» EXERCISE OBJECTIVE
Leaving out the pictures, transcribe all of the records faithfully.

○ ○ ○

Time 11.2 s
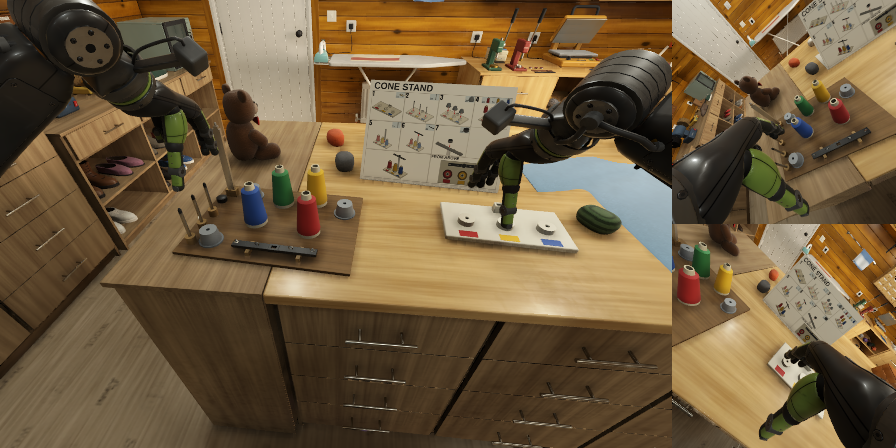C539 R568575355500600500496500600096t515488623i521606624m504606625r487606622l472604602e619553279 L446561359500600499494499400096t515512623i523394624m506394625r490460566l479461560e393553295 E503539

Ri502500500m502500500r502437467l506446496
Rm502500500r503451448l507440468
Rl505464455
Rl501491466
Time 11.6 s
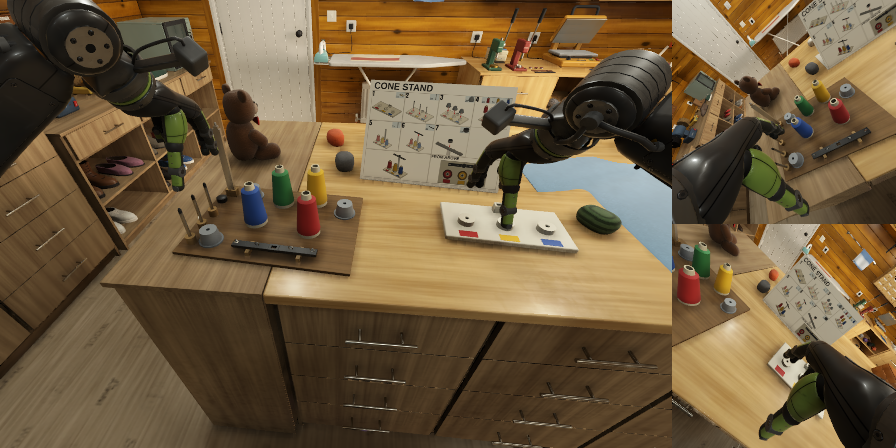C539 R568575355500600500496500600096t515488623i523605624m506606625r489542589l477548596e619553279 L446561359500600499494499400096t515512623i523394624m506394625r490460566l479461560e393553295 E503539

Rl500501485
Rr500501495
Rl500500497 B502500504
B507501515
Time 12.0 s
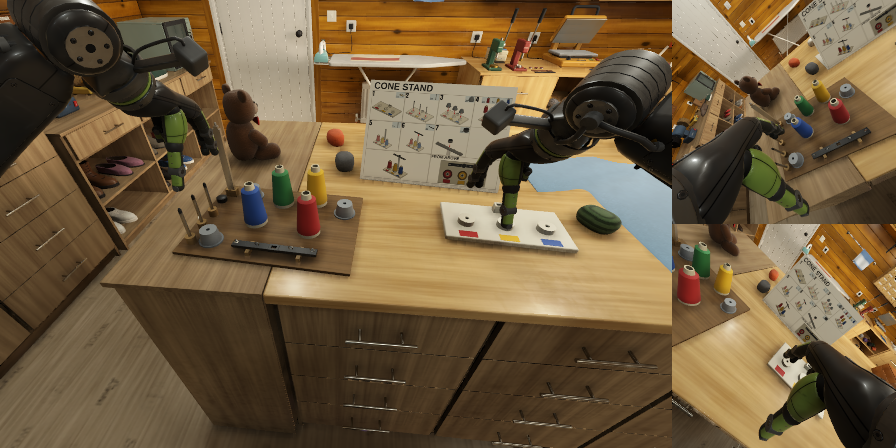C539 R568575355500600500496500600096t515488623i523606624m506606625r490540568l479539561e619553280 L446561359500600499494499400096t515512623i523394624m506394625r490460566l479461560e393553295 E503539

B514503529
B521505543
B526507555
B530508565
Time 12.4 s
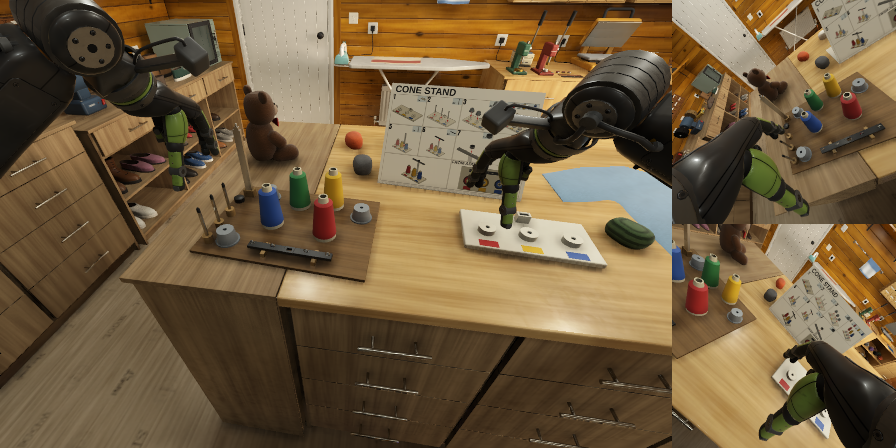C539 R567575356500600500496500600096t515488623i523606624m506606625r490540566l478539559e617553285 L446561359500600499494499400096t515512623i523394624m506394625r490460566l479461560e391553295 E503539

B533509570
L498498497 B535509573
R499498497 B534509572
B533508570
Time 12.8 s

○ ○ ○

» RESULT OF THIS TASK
Time 11.2 s
C539 R568575355500600500496500600096t515488623i521606624m504606625r487606622l472604602e619553279 L446561359500600499494499400096t515512623i523394624m506394625r490460566l479461560e393553295 E503539

Ri502500500m502500500r502437467l506446496
Rm502500500r503451448l507440468
Rl505464455
Rl501491466
Time 11.6 s
C539 R568575355500600500496500600096t515488623i523605624m506606625r489542589l477548596e619553279 L446561359500600499494499400096t515512623i523394624m506394625r490460566l479461560e393553295 E503539

Rl500501485
Rr500501495
Rl500500497 B502500504
B507501515
Time 12.0 s
C539 R568575355500600500496500600096t515488623i523606624m506606625r490540568l479539561e619553280 L446561359500600499494499400096t515512623i523394624m506394625r490460566l479461560e393553295 E503539

B514503529
B521505543
B526507555
B530508565
Time 12.4 s
C539 R567575356500600500496500600096t515488623i523606624m506606625r490540566l478539559e617553285 L446561359500600499494499400096t515512623i523394624m506394625r490460566l479461560e391553295 E503539

B533509570
L498498497 B535509573
R499498497 B534509572
B533508570
Time 12.8 s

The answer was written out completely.